這一番傾心交談,君臣際遇,讓二人都心潮澎湃,難以自已。
許褚當即命人將酒席移至他在營中的大帳,同時派人快馬去請正在軍中處理文書的程昱、賈逵,以及負責後勤律法的田豐、滿寵等前來相見。
是夜,許褚的中軍大帳內,燈火通明,如同白晝。
許褚、程昱、田豐、戲誌才、滿寵、傅乾、薛悌、賈逵、郤嘉、蓋順等未來政權核心的文官集團首次齊聚一堂。
帳外,是靜靜停放的、裝載著東觀藏書的數百輛馬車,它們不僅是文化的象征,更是許褚集團遠大抱負的無聲宣言。
眾人圍坐,酒酣耳熱之際,從天下大勢談到內政建設,從軍事戰略談到法度推行,從經濟民生談到文教選拔。
程昱的狠辣決斷、田豐的深謀遠慮,雖見解精辟,卻也常因理念不同而針鋒相對;滿寵的法令嚴明、傅乾的沉穩乾練、薛悌的機敏務實、賈逵的聰慧通達、蓋順的縝密細緻,各有所長。

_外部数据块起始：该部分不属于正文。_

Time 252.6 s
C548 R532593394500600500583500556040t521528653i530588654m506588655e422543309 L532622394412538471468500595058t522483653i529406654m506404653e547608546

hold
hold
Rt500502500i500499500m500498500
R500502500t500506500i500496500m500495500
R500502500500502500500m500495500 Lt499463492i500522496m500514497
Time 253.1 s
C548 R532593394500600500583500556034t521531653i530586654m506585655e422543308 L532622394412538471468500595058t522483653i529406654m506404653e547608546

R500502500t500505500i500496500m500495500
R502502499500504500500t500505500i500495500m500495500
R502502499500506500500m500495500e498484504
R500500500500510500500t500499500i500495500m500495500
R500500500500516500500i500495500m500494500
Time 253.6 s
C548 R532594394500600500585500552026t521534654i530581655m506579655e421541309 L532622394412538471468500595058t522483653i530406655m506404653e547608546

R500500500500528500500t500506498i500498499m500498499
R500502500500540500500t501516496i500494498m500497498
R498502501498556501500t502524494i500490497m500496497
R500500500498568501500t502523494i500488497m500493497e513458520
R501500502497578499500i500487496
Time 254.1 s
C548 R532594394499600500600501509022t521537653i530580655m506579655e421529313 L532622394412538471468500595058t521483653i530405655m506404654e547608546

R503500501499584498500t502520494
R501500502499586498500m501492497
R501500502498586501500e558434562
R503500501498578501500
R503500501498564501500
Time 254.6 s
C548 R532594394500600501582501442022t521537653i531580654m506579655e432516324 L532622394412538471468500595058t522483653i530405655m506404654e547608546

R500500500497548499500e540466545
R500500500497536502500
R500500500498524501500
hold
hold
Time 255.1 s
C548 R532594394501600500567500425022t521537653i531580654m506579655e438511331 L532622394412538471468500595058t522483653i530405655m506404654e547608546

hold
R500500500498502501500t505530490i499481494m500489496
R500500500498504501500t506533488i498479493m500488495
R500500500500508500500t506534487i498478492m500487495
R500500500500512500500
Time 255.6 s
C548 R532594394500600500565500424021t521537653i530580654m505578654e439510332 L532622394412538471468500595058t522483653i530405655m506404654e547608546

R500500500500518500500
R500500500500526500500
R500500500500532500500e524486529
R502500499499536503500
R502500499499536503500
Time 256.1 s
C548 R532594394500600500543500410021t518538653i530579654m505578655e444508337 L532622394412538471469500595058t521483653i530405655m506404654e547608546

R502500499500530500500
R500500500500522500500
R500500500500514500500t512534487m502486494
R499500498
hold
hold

而新加入的戲誌才,以其奇謀妙策和對人心世故的敏銳洞察,往往能在程、田二人爭執不下時,以巧妙言辭化解僵局,其通達圓融的智慧,恰如潤滑劑般,緩和了程昱的剛戾與田豐的執拗,讓激烈的爭論始終保持在有益的範疇內。
這番碰撞,讓程昱、田豐等人對戲誌才的才具驚歎折服,而戲誌才也深感許褚麾下人才濟濟,格局宏大,非一般割據勢力可比。
許褚則居中調和,引導討論,善於歸納總結,將眾人的智慧火花融彙貫通,形成清晰的戰略方向。
這一夜,帳內談笑風生,思想碰撞,直至東方天際泛起魚肚白,眾人竟毫無倦意。
戲誌才徹底堅定了追隨許褚的決心,而程昱、田豐等人也對這位新加入的、才華橫溢且善於協調的謀臣表示了由衷的歡迎和認可。
翌日,許褚正式頒佈命令,任命戲誌才為軍師參謀,位同田豐、程昱,參讚軍政機密,成為其核心智囊之一。
戲誌才的加入,如同給正在快速成長的許褚集團注入了一劑強心針,極大地增強了其在戰略謀劃、隨機應變以及內部協調方麵的能力。
大軍再次開拔,旌旗招展,向南行進。
許褚騎在他的駿馬“賓士”上,看著身旁並轡而行的智囊團——程昱、田豐、戲誌纔等,再想到廬江尚有周瑜、顧雍、呂岱等俊傑,一股睥睨天下的豪情油然而生。
文有王佐之才,武有虎狼之師,更有文化的火種和日益壯大的根基,一條通往權力巔峰的道路,已在他腳下清晰無比地鋪展開來。
戲誌才的出現,彷彿是命運對他這個穿越者最大的肯定和饋贈。
前路雖有挑戰,但他已握有最強的牌局。